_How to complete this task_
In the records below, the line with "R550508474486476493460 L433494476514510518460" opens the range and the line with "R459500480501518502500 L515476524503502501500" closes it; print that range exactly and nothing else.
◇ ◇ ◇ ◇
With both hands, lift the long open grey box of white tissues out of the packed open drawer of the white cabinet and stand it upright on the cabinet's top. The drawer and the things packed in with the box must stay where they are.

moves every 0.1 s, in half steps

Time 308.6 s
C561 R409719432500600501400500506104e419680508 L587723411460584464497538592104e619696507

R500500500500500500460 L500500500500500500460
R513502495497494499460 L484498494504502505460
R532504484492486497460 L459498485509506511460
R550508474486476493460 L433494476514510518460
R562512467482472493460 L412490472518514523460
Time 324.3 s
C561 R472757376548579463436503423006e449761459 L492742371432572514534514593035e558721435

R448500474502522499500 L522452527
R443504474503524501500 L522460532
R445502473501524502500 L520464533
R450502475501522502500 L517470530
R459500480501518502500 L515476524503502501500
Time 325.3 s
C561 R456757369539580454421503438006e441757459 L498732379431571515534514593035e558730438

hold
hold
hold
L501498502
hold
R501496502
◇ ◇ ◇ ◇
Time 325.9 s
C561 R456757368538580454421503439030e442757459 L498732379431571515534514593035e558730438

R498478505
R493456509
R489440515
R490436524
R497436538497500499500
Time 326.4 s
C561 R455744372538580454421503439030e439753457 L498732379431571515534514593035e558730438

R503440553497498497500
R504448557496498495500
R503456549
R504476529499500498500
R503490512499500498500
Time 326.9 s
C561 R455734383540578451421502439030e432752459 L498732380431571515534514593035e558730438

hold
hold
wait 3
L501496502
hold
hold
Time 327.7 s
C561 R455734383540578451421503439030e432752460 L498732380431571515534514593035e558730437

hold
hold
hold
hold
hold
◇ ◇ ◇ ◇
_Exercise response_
R550508474486476493460 L433494476514510518460
R562512467482472493460 L412490472518514523460
Time 324.3 s
C561 R472757376548579463436503423006e449761459 L492742371432572514534514593035e558721435

R448500474502522499500 L522452527
R443504474503524501500 L522460532
R445502473501524502500 L520464533
R450502475501522502500 L517470530
R459500480501518502500 L515476524503502501500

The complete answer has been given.